From architecture to art, Maya Burman's style is a wealth of detail

Painter Maya Burman’s detail heavy work is a pasture of fantasy where India and France meet
Maya Burman's art.
Maya Burman's art.

Imagine this. It’s 1994. Maya Burman is unscrewing a barroom mirror with a penknife to create an installation. It was part of her architectural project, that the Ecole d’ Architecture Paris student did while at a workshop in the UK, so she could be excused. Many more such unorthodox methods and a swing towards the path of art later, the frail bespectacled painter with intense eyes left architecture to live and paint in Paris. Maya at 50 is a different person now.

“Now when I think about projects I did in my youth, I realise that I was far removed from the kind of artist I am. I have made peace with the fact that I was always meant to be a painter,” she smiles ruefully. Maya will be part of the upcoming tripartite exhibition with her artist parents Sakti Burman and Maite Delteil. Titled ‘Games of Life’, the show with Art Alive was to be unveiled at Bikaner House in Delhi during the India Art Fair, but got postponed due to Covid.

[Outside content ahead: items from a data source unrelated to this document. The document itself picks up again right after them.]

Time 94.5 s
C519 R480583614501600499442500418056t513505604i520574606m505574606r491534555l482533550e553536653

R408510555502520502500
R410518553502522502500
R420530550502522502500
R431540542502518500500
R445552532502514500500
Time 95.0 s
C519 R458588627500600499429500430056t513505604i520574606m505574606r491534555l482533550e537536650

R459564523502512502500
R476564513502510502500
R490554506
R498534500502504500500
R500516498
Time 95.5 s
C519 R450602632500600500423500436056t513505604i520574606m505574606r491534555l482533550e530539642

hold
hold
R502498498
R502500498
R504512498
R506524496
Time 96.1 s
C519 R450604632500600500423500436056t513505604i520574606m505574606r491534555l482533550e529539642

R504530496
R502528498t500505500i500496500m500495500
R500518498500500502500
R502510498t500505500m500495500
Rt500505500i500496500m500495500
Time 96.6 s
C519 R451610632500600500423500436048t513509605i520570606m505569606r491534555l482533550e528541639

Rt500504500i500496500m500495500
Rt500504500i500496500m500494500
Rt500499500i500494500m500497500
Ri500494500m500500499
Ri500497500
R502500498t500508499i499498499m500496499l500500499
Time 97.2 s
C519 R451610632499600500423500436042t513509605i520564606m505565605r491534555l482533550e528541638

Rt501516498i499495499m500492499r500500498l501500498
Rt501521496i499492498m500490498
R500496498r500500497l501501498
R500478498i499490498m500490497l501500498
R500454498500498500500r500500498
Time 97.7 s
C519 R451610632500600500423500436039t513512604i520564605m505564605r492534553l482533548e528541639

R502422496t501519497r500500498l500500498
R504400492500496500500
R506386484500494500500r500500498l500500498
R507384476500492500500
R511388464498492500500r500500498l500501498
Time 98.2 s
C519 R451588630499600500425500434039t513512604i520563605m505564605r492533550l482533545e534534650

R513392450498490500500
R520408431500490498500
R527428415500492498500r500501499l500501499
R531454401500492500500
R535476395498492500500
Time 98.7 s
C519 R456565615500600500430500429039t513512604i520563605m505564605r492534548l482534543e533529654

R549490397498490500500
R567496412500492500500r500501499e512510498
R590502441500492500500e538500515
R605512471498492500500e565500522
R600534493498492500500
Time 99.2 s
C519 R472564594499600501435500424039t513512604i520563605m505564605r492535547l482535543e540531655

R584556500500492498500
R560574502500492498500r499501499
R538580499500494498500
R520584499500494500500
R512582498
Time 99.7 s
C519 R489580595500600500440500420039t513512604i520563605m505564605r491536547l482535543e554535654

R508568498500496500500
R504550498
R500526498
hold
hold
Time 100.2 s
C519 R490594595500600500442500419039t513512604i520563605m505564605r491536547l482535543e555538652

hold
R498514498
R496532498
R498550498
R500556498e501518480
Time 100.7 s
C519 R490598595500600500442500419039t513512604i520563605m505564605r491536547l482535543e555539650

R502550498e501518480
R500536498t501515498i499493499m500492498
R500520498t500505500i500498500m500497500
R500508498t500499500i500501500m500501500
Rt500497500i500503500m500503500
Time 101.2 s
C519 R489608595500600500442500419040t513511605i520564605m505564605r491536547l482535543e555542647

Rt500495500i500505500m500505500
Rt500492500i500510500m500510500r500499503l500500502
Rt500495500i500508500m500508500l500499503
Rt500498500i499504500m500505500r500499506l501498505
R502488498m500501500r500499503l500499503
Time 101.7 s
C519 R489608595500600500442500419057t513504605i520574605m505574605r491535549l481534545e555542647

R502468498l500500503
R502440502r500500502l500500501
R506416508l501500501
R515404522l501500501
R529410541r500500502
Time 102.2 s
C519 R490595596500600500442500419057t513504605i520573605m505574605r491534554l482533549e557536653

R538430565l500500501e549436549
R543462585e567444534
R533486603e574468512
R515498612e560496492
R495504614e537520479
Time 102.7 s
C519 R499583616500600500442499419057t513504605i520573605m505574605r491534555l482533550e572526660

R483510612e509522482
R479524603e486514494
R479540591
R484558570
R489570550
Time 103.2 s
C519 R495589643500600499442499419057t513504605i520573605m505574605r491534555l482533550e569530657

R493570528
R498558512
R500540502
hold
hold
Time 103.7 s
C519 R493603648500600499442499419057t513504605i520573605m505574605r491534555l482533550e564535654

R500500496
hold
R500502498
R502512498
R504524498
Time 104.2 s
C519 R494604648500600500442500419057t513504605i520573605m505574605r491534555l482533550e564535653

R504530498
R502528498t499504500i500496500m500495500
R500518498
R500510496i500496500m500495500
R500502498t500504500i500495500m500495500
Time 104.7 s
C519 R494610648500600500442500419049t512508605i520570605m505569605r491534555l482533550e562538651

Maya’s paintings are distinct for the wealth of detail, a passion of colours and shapes with a delicate ethereal feel and strong fantasy elements. There is clever juxtaposition of element and colour as seen in the ‘Dance of Life’ series—a blue and red ball frozen in mid-air against a golden crowd of sunflowers, a girl’s pink foot hovering over an unfolding crimson cloth. The artist’s deliberate control over detail is evident in the careful execution of her art: Maya works slowly and builds up the space, starting out by sketching with pencil on paper, on which she applies ink wash, then come watercolours in layers and the outlines and details are finished in black ink using a pen. Her work is joyful, a creative architecture of arches, pillars and piazzas.

Shekhar Yadav
Shekhar Yadav

Solo exhibitions with art include Rhapsody, 2014; A Dreamer’s Labyrinth, 2010; and Once Upon A Time, 2007. Maya sees work and life as a ‘meeting ground’ of two cultures and traditions since her father is Indian and her mother is French. “When I told my father that I wanted to be a painter, he was eager to teach me his marbling technique that mixes oil and acrylic paint. But I was drawn towards water colours and ink, which I have used when I was an architect. Later when I wanted to experiment with other mediums, I turned to my mother’s more traditional oil-on-canvas oeuvre,” says Maya who began with ink on paper as an extension of her architectural drawings.

Her style has been termed reminiscent of the French ‘Art Nouveau’ tradition, influenced by the European Middle Age architecture of the country where she lives. The paintings are interlaced with ‘mythical and folk-inspired’ imagery somewhat akin to miniature painting, perhaps influenced by her Indian ancestry. For those who would like to comment on Maya being an art ‘star child’ with both parents so well-known in art circuits, Maya’s art stands with an answer of its own. She has been awarded The Fine Art Association of Sannois Award (1998), the Salon d’Automne Paris Award (2000), and the Watercolours Painting Section Salon de Colombes Award (2001).

How is it working in the age of Covid? “When the virus hit Paris, my family that comprises my husband, son, daughter, and beloved dog (a King James Cocker Spaniel) moved together to the countryside in Southwest France, where we were united with our rabbit and goat! (laughs). It was a blessing in disguise because suddenly I had a lot of time to myself and could paint in my studio for hours without much interruption,” explains Maya who believes in taking her own time to produce her work. “When we got to India last week, we had to quarantine. When Ganapati (my son) wanted to sneak out to meet his friends we had to scare him into staying home. We lied, that he would be arrested,” she laughs.

Maya is certain that she cannot work ‘to order’. “I tell anyone who tries to tell me how to paint, ‘hey, here is the paint and canvas, why don’t you go make your own work’?” she says with her tongue firmly in her cheek. “However, I like to show with my mother in larger spaces and galleries where we are offered the chance to ‘take over the space’, because our art comes from similar concerns. They harmonise well,” elaborates Maya about having held exhibitions with Maite in Mumbai and France. The thing about Maya is that she is not formally trained as an artist, but became one watching her folks at work. She had told an interviewer once, “Because of my parents, I was exposed to art so much that I decided I would never paint. I thought about joining the army, then I took to architecture.” In the end, soldiering on as an artist became her vocation and passion.